Okay, I understand and proved the statement. But one thing remain unclear : when you take an increasing sequence $\(A_n\)$ of $S$, then you have $\cup_n P(A_n) = P(\sum_n A_n) = P'(\sum_n A_n) = \cup_n P'(A_n)$ ? And where do we use that $\(A_n\)$ is increasing ? –  Alan Simonin Jan 25 '13 at 0:38
    
So you have to show that $\mathcal{S}$ is a monotone class. To do so you are assuming that you have an increasing sequence of $A_i$ where $P(A_i)=P'(A_i)$ and you need to conclude that $P(\cup_i A_i)=P'(\cup_i A_i)$. You are essentially trying to prove that $P$ commutes with increasing/decreasing limits. To wit, you need to show $\lim_i P(A_i) = P(\lim_i \cup_i A_i)$ whenever $A_i$ are increasing/decreasing. Notice that the left hand side limit must exist since $0<P<1$ and $A_i$ are increasing/decreasing. –  Alex R. Jan 25 '13 at 0:45
    
You are right, I made a mistake : as $n$ is not necessarily finite, I have to use limits instead of sums. (and by the way, I wrote $\bigcup_n$ and $\sum_n$ in the wrong order on my last comment...) –  Alan Simonin Jan 25 '13 at 0:51

This is a special case of a venerable, extremely useful result in measure theory proper: if two finite measures agree on a $\pi$-system (closed under finite intersections) then they agree on the sigma algebra generated by that $\pi$-system.

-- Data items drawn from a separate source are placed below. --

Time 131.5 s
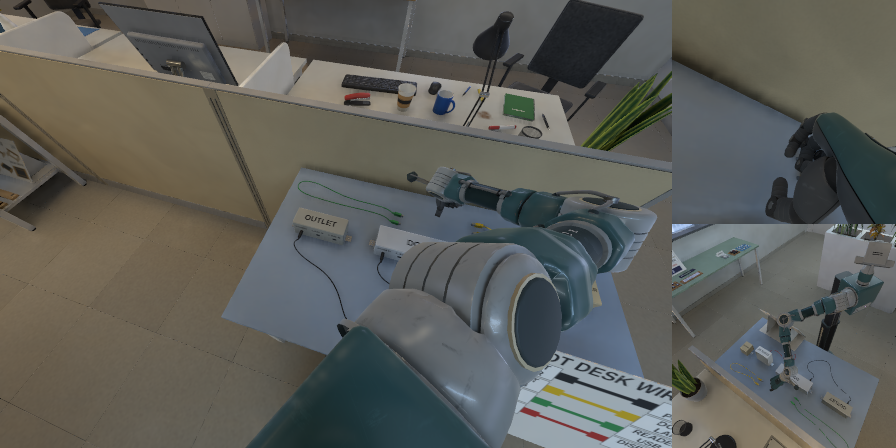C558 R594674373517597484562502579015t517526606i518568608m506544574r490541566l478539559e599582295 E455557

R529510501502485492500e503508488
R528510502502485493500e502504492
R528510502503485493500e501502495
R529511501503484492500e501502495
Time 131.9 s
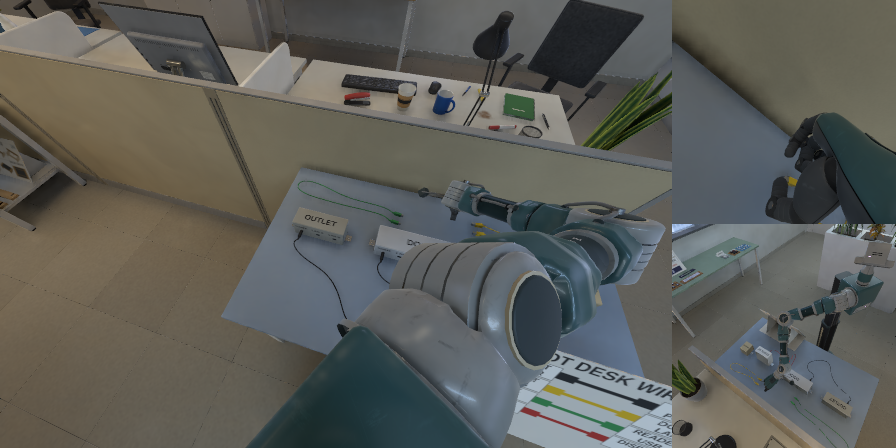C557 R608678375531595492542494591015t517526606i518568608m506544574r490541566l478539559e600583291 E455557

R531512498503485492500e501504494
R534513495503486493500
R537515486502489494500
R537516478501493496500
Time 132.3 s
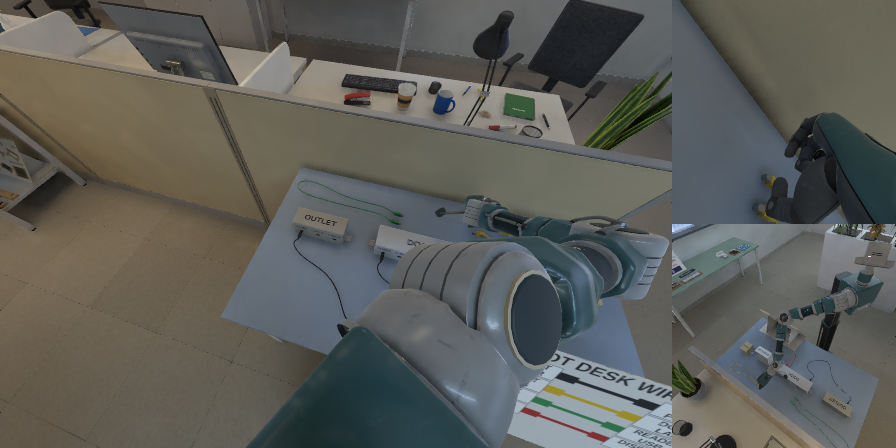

The proof is a straightforward application of the Dynkin Theorem: take $F_0$ to be a $\pi$-system. Then note that the class of subsets over which $P, P'$ agree is a $\lambda$-system $\Lambda$ (this won't be hard to to). Now the $\pi-\lambda$ theorem states that the smallest $\lambda$-system containing a $\pi$ system $F_0$ also contains $\sigma(F_0)$. As $\Lambda$ is a $\lambda$-system, we have that $\sigma(F_0) \subset \Lambda$ as a consequence.


Edit: I realize after reading @Alex's response that the Caratheodory theorem can be used here. I may have overkilled.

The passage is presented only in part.